Za trzy tygodnie ślubuje córka kuzynki... Znów zostałam poproszona o kartki z tej okazji...
Poniższą dostanie od "matki weselnej"... Na życzenie której kartka pergaminowa, ze wstążeczką :)
Palce wciąż mnie bolą pokaleczone nożyczkami przy wycinaniu ażurków, ale właśnie te ażurki sprawiają, że pergamin jest tak piękny i delikatny - jak koronka :)
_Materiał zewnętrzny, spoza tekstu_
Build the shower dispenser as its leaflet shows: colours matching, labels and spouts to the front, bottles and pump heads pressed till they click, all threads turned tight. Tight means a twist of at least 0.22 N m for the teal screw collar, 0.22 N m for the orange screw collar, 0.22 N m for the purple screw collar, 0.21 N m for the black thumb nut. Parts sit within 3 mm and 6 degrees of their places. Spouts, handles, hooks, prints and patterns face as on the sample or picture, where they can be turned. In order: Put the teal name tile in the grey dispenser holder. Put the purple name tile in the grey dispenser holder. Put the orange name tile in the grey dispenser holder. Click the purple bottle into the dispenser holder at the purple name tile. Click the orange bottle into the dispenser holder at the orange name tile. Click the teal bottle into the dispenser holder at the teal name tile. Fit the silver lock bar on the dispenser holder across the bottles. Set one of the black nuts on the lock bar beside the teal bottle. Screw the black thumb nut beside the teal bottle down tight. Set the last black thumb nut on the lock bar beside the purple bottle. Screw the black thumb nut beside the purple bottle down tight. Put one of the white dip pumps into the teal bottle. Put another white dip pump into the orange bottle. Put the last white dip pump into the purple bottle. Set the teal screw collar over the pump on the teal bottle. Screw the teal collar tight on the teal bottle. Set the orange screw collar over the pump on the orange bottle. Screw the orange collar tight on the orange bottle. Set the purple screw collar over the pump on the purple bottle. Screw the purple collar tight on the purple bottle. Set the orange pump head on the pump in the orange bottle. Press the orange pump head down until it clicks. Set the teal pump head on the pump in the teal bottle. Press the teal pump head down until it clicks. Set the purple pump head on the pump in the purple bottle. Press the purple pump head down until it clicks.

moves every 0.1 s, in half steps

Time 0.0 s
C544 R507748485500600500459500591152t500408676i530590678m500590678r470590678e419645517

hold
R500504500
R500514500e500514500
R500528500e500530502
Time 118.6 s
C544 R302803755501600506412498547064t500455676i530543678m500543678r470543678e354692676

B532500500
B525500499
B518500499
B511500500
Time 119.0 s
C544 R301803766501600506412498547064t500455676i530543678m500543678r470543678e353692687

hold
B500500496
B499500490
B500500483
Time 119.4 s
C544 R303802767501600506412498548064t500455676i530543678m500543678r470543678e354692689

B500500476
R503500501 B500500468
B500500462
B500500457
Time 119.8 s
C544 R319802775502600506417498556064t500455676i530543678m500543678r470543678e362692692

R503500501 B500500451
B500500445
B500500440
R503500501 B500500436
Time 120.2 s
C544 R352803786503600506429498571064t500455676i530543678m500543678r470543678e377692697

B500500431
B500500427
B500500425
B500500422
Nie wiem, skąd mam ten wzór, ale mam go od początku niemal mojej przygody pergaminowej...
Będą jeszcze dwie, ale już nie pergaminowe - wszak nie mogę się powtarzać, skoro wszystkie "idą" na tę samą imprezę :)
Piękne.Podziwiam.
OdpowiedzUsuńSuper karteczka... nie wycina się na paluchu... tylko na podkładce ;)szkoda palucha...
OdpowiedzUsuńNie umiem na podkładce, muszę trzymać w łapkach to, co wycinam i palec wskazujący lewej ręki niestety obrywa czubkami nożyczek... ;)
UsuńPiękna karteczka! Za to wycinanie naprawdę Cię podziwiam - do tego trzeba chyba mieć świętą cierpliwość :).